Watching my brother Steve succeed and be declared cancer free 3 years after a bone marrow transplant only to be hit hard with a bronchial infection that slowly suffocated him to death made me question his faith. I remember having the conversation with him after 2 hospitals denying him a lung transplant. Steve lived on the 19^th floor of a building overlooking Biscayne bay. He spent many hours gazing out over the bay and would post daily pictures of a sunrise or sunset colored storm clouds. He was tethered to an oxygen generator with hose enough to go anywhere in the small 1 bedroom apartment. He quoted bible verses nearly daily on his facebook. “Steve” I said. “I can’t believe after all of these setbacks and getting your hopes up only to have them dashed…If I were in your shoes I think I would be seriously considering a swan dive off the balcony to the tennis courts below!” Without hesitation he looked at me and said: “I can’t climb over the railing”. He was joking of course but his next words really resonated with me. “I just do the next thing I need to do”. Steve wasn’t focusing on the ‘what if’s’ or the closed doors, he was just putting one foot in front of the other and walking towards the next potentially open door. He didn’t doubt for one second God wasn’t with him, God wasn’t holding him close.

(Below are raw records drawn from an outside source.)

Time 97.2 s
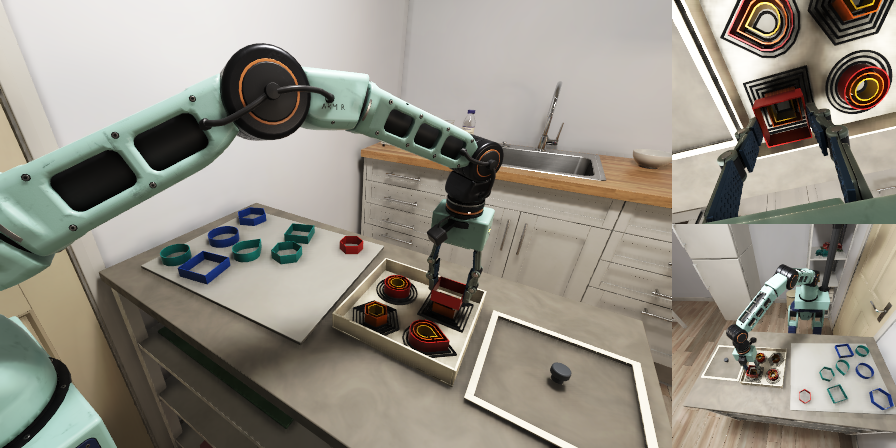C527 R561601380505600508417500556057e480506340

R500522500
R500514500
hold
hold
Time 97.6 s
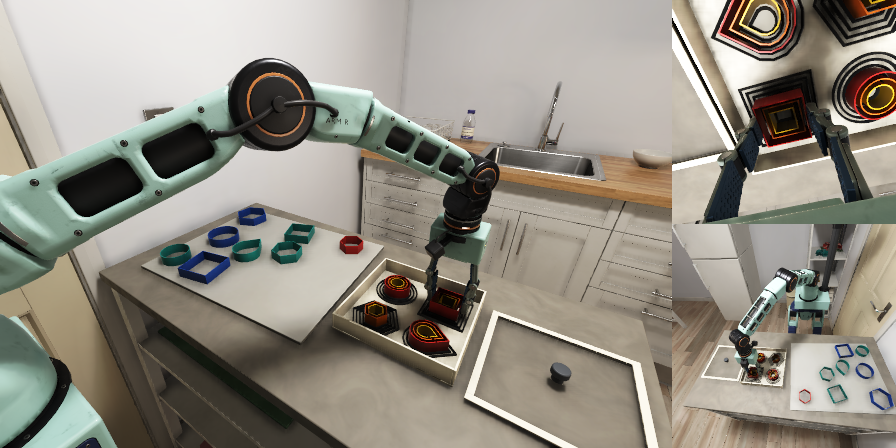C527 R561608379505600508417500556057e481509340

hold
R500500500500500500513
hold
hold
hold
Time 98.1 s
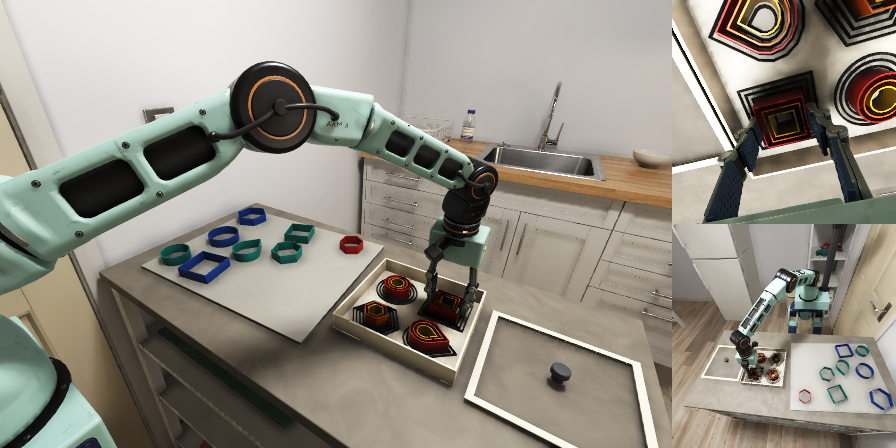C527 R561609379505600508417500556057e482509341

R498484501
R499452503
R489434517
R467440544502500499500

As much as I admire my brother’s strength and courage, I just couldn’t fully wrap my brain around that kind of faith or soul strength. Little did I know at the time, God was teaching me through Steve things I would need in the very near future! It wasn’t until shortly after receiving my diagnosis of CLL that these lessons would begin to resonate within me.

Being the youngest of seven, I have always been very competitive. I have always felt the need to succeed in whatever I take on and get attention for my accomplishments. I would rather win someone’s respect and admiration rather than their pity. When I was diagnosed I had the same choice Steve faced. The same choice everyone has when facing a huge hurdle or life changing event: Lie down and let it consume me or stand tall and fight! Being a highly competitive person I could not entertain the thought of lying down and crying ‘woe is me…’ Sure it knocked me down hard for a bit. My wife said ‘today we will cry but tomorrow we will roll up our sleeves and fight this with everything we have!’ In the days and weeks that followed I would slowly begin to see myself gaining the same strength of faith as Steve had. Our conversations about faith and cancer began to ring in my ears and at times, I feel him with me. I feel his love.